IRF4 Rewires Tumor Metabolism with Functional Implications on the Immune Microenvironment in Lymphoma

Reprogramming of cellular metabolism is a hallmark of cancer leading to improved cellular fitness and providing a selective advantage to malignant cells. Recently, we found that follicular lymphoma (FL) patients with poor prognosis display increased transcriptional and protein expression of IRF4 (IRF4^high), altered immune signaling and an immunosuppressive tumor microenvironment (TME). Furthermore, high expression of IRF4 rewired B cell metabolism towards glycolysis (Mondello P et al, Blood 2022;140 Suppl 1:168-169). However, it’s unknown whether this metabolic reprogramming may be responsible in part for the impairment of immune cells in the TME, which also rely on glucose for their proliferation and function.
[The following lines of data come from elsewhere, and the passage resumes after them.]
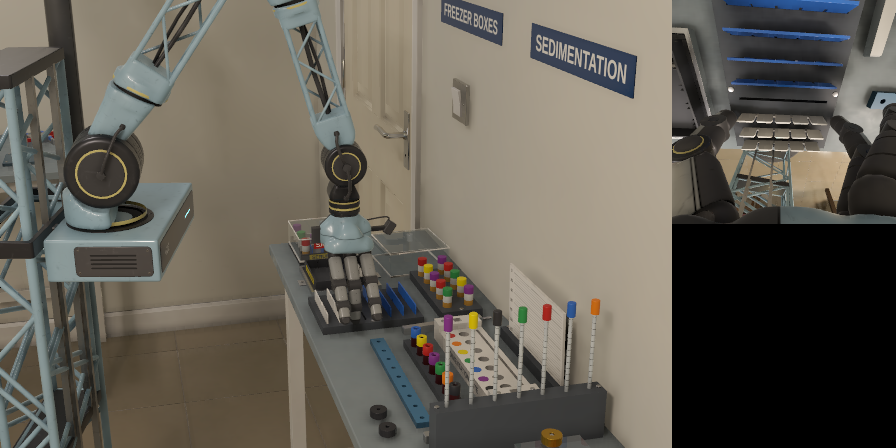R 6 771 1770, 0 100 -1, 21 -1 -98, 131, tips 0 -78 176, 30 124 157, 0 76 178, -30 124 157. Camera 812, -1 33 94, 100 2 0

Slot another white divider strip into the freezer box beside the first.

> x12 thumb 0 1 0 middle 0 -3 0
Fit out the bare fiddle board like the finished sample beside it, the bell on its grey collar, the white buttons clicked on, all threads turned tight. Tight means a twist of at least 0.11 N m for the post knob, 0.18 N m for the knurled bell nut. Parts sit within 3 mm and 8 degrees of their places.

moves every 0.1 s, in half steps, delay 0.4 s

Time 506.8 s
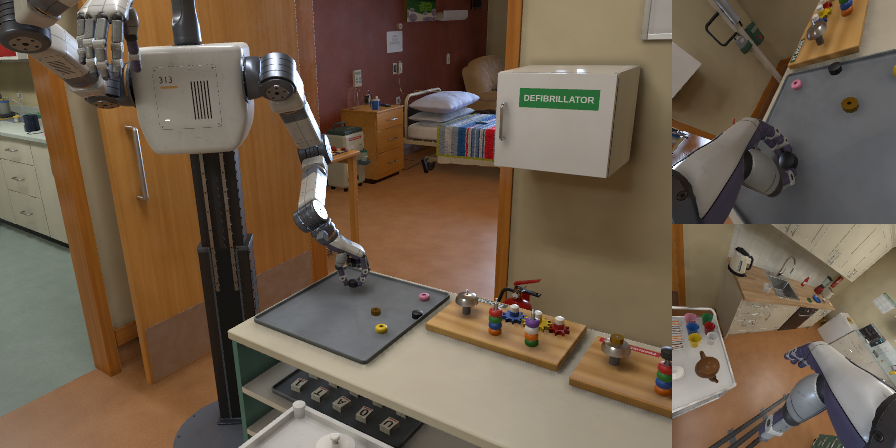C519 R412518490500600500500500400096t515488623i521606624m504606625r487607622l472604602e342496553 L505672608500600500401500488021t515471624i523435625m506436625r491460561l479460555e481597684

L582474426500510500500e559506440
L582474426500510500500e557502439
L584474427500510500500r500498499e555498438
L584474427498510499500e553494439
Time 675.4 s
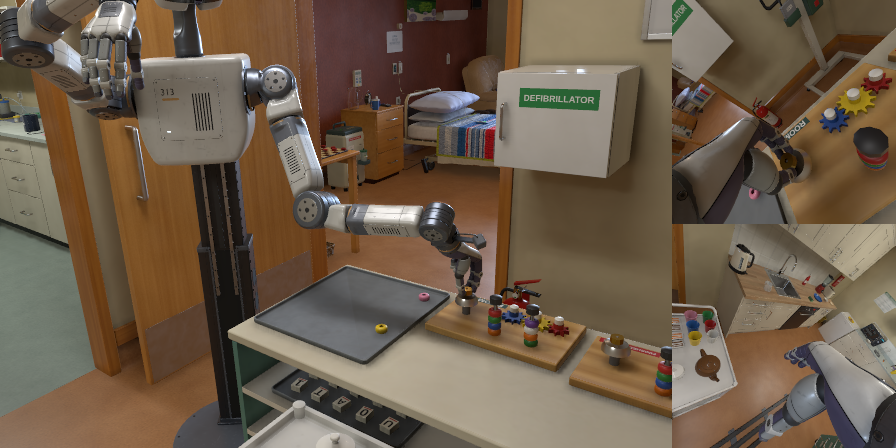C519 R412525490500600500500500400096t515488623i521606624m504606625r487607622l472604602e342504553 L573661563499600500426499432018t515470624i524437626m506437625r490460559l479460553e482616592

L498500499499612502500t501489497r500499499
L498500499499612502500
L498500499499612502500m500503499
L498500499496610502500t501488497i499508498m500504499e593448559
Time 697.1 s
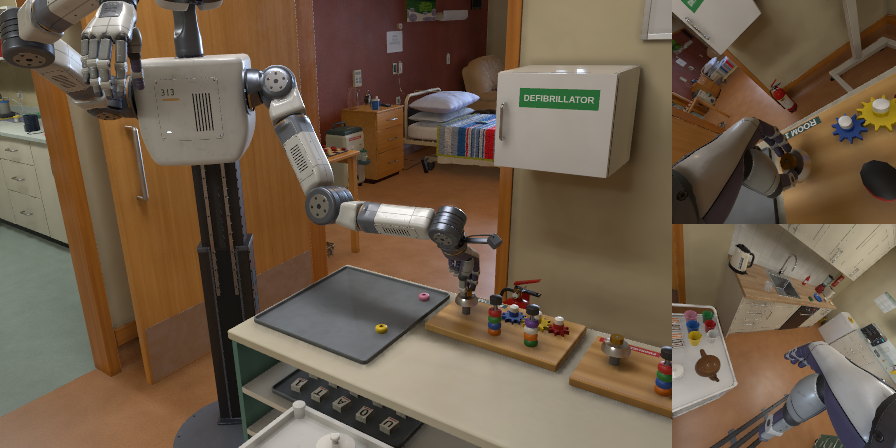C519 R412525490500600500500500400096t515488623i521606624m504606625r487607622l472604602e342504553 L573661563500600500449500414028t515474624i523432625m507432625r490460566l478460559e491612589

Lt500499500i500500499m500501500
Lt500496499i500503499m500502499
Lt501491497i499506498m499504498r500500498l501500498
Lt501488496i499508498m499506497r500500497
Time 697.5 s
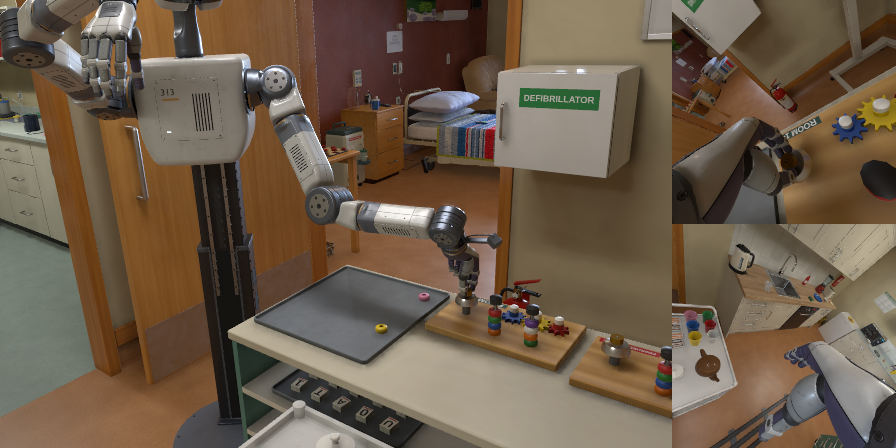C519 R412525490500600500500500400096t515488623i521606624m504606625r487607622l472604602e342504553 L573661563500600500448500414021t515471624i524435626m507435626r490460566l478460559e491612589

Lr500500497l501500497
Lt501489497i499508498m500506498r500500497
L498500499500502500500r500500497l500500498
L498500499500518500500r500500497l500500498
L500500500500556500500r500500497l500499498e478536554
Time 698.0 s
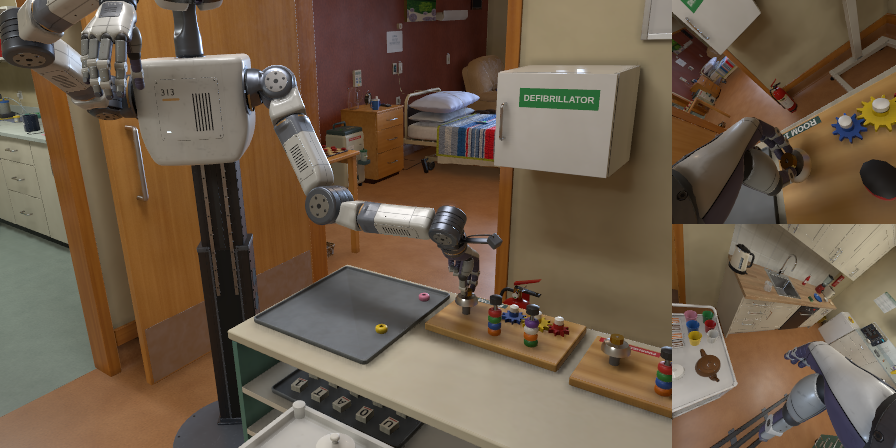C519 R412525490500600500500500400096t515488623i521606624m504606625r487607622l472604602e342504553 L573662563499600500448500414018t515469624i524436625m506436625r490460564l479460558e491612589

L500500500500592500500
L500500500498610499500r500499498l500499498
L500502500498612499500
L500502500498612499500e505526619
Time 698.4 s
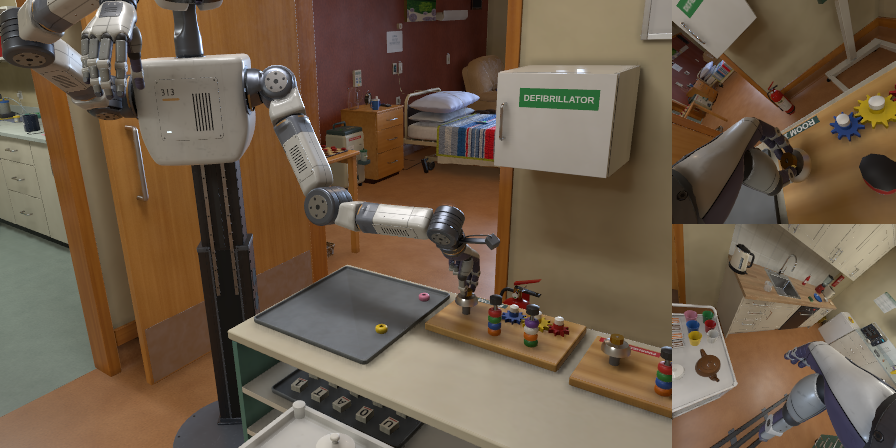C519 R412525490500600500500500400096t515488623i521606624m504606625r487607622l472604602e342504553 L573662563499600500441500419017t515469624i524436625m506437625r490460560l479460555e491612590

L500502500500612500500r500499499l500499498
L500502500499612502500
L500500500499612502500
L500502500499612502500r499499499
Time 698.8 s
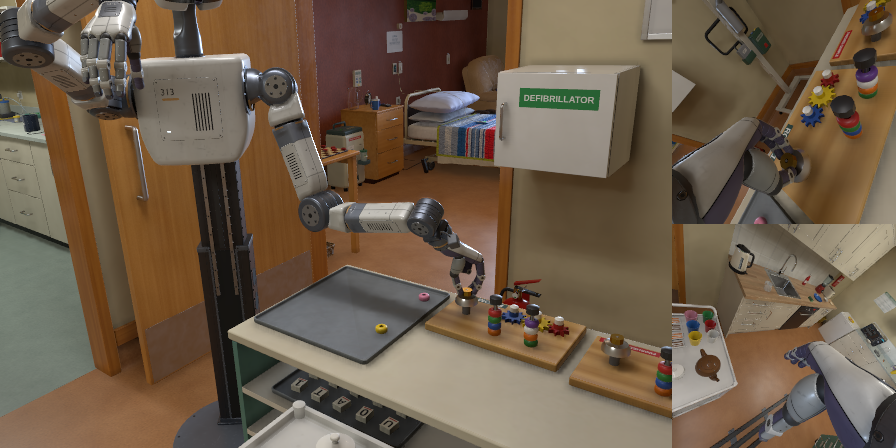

Using RNA-seq on 88 FL patients, we found a negative correlation between IRF4-regulated genes associated with glycolysis and tumor infiltration by major immune cell subsets in IRF4^high compared to IRF4^low tumors (Fig 1A), suggesting that IRF4-driven tumor glycolysis may reinforce an immune suppressed phenotype. Especially, we observed that ALDOA and GPI genes were inversely correlated with expression of CD4⁺ T cells (r=0.34, p=0.003; and r=0.38, p=0.015, respectively) and T_reg cells (r=0.3, p=0.05; and r=0.35, p=0.027, respectively) in IRF4^high but not in IRF4^low tumors. As radioactive glucose is the cornerstone of PET assessment, we investigated the correlation between baseline SUV values and IRF4 expression. Remarkably, we found significantly higher levels of FDG uptake in FL IRF4^high compared to IRF4^low cases (p= 0.003), supporting the glycolytic features of Iymphoma expressing IRF4.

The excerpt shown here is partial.